Typically, large legacy systems are the ones that take forever to patch. Critical infrastructure that protects money, electricity, defence, etc. can’t be updated five times a day by a vibe coder. It’s too risky. And if an attacker can own a bunch of legacy systems, they can then get into the trusted chain and attack your patched system through there. Even if you update everything, you’re still vulnerable.

The SolarWinds attack offers an instructive example. An IT company distributing software to more than 30,000 organisations had its internal network compromised. The attackers injected code into a software update, which went out through trusted channels and installed backdoors on the network. About 18,000 organisation installed the compromised update and attackers were inside networks of the Department of State, Treasury, Energy, Homeland Security, and the NSA for months before they were discovered.

It’s a lot harder to, say, get root access to a remote server over the internet with which you have no relationship. So imagine a chain of four vulnerabilities makes this easy, and it propagates across the internet. Most servers update, but it’s easy to tell which ones haven’t. And attackers have another three sets of four-chain exploits ready to go for when a server gets patched. Attackers can use this surface, which your computer trusts, to push an attack onto your computer. Because it’s travelling over a trusted network, that code doesn’t need to use such sophisticated attacks to hack you.

The Attack Sphere of Your Mind | Dall-E prompted by Claude Opus

Move 37 for Your Brain

We think we understand how human persuasion works. Emotional triggers, in-group identities, thought and perception errors. We think we have the map. But consider that some of the now-familiar sentence structures we call “clickbait” were not popularised and systematised until 2013.
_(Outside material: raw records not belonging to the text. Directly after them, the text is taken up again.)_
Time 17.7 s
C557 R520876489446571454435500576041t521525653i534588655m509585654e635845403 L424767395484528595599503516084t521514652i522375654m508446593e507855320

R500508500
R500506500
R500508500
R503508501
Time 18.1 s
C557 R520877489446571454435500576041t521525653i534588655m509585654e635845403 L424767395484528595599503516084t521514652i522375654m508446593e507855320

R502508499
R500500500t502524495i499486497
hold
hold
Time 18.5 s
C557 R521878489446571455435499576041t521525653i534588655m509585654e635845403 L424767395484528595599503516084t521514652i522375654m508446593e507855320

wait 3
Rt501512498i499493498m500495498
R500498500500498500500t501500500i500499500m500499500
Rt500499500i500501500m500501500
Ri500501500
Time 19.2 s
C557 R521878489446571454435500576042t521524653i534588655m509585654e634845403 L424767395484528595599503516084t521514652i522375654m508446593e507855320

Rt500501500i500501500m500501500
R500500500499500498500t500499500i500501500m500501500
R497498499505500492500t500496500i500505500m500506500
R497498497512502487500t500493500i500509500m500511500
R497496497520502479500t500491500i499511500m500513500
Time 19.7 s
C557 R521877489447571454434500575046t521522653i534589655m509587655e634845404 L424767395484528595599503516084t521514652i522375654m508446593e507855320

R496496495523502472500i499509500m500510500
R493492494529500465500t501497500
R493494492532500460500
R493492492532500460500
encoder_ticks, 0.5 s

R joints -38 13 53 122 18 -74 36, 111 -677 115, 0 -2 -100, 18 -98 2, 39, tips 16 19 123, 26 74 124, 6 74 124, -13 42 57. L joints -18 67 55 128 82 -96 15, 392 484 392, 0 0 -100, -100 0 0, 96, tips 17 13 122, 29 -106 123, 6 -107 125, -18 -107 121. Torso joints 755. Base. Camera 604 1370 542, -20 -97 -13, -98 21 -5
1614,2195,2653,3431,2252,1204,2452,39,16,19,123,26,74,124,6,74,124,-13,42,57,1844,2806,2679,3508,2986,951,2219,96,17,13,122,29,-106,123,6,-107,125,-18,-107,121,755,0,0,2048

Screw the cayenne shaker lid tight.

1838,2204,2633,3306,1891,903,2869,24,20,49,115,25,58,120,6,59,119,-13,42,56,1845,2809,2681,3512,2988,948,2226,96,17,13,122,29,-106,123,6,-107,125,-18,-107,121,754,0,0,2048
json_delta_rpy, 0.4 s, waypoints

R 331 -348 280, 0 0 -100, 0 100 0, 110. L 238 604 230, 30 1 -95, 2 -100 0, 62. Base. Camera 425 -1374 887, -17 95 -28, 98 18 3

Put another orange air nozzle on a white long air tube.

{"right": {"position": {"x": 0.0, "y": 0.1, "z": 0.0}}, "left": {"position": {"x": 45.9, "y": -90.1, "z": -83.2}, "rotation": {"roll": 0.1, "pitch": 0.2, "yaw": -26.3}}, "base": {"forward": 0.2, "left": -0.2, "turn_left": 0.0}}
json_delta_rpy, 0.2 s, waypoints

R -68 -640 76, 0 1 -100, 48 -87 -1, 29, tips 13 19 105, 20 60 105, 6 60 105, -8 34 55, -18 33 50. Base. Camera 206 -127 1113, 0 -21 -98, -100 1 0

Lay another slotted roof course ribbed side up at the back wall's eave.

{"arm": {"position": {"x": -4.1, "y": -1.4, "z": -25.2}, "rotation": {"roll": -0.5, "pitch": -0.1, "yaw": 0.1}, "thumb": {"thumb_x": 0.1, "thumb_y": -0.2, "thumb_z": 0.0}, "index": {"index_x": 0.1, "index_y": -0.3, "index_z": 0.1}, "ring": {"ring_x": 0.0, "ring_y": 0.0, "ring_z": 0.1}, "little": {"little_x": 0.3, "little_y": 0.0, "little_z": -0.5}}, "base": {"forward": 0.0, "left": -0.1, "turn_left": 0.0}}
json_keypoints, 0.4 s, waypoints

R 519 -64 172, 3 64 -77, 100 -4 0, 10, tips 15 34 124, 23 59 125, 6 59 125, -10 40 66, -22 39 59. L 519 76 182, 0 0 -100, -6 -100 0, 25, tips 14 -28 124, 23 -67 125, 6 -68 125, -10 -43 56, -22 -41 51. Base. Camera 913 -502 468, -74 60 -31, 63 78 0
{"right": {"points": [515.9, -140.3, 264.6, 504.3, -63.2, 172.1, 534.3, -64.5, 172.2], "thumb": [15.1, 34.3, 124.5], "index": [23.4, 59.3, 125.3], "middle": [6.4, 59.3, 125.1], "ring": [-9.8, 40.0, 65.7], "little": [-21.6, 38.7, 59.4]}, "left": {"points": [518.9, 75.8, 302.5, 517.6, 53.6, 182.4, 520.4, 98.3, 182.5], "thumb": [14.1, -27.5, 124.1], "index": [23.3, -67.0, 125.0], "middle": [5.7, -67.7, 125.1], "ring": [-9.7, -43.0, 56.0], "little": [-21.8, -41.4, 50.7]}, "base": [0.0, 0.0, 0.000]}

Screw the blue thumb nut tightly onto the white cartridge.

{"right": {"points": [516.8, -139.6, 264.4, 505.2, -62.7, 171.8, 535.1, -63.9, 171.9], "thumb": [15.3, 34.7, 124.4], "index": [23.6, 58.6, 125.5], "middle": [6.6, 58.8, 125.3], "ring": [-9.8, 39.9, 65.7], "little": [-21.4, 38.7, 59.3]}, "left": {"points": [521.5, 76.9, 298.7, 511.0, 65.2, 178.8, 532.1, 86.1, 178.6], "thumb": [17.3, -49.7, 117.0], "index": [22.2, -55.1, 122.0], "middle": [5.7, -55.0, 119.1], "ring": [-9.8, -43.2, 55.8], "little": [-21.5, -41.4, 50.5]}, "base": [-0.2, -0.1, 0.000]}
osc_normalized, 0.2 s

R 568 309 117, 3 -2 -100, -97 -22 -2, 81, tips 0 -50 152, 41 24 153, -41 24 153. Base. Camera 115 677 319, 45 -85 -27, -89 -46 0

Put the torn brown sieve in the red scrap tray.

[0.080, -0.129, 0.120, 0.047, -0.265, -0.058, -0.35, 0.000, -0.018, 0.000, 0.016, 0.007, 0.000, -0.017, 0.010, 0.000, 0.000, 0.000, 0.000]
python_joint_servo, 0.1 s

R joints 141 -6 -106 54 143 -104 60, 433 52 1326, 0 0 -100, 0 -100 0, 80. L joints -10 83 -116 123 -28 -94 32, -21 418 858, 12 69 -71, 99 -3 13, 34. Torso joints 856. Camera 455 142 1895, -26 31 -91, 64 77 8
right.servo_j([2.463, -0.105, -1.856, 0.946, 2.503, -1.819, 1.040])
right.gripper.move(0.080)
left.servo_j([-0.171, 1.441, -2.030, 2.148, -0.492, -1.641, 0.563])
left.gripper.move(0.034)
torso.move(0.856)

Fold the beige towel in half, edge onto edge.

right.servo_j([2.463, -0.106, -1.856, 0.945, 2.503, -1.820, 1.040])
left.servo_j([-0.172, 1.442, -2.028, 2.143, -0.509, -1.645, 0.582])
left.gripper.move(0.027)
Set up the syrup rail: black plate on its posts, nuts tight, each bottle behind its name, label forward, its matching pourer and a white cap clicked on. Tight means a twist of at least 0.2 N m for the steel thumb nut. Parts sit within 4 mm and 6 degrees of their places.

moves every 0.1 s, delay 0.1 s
In 1994, a behavioural economist at Carnegie Mellon named George Lowenstein theorised that provoking curiosity in a headline might create more impact. But it wasn’t until 2013, when Upworthy built a massive A/B testing infrastructure to discover what kinds of headlines worked best, that formulations like “You Won’t Believe What Happens Next” were essentially discovered. And with that development, the playspace expanded ever so slightly.